Again, with as many as 37 political parties, a vibrant and veritable opposition is non existent. That explains the recent decamping of some of the big wigs of parties like ANPP, AD etc to the ruling PDP. Simply, other political parties have gone into comatose. Some are simply not existing. Any examiner who wants a massive failure in his exams needs only to ask the candidates to name Nigeria's 37 political parties. One keeps asking. Where are they? Who are their candidates and where are their offices? Or are they merely existing by collecting the millions from INEC and going home to share such money?
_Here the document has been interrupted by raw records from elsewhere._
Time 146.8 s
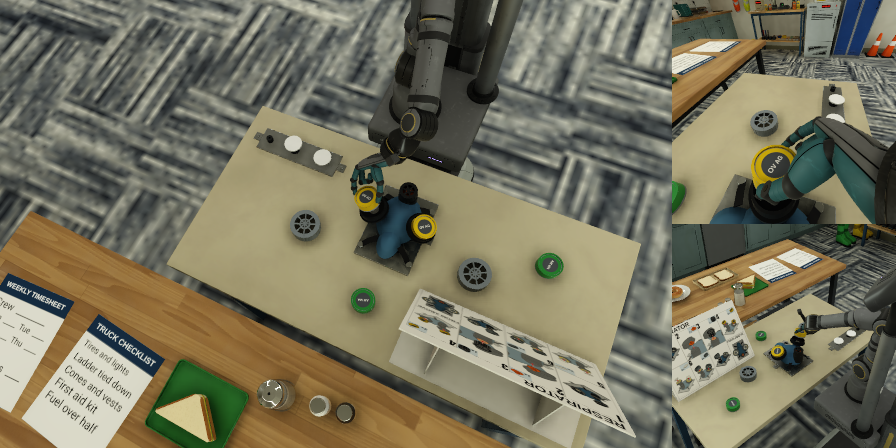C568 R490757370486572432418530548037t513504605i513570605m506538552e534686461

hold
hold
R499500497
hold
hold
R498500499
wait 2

It seems to me that INEC should begin the process of de-registering political parties, otherwise, we will have a situation where billions of naira would be spent on printing voters register for candidates that may just be existing on the pages of newspapers. Strong political parties ensure enduring democratic structures. But we cannot, in the true sense of democracy and party politics, say what we have today are strong political parties. They are mere associations that even some village and town union meetings are stronger than in structure and organisation. This is the time to start de-registering them.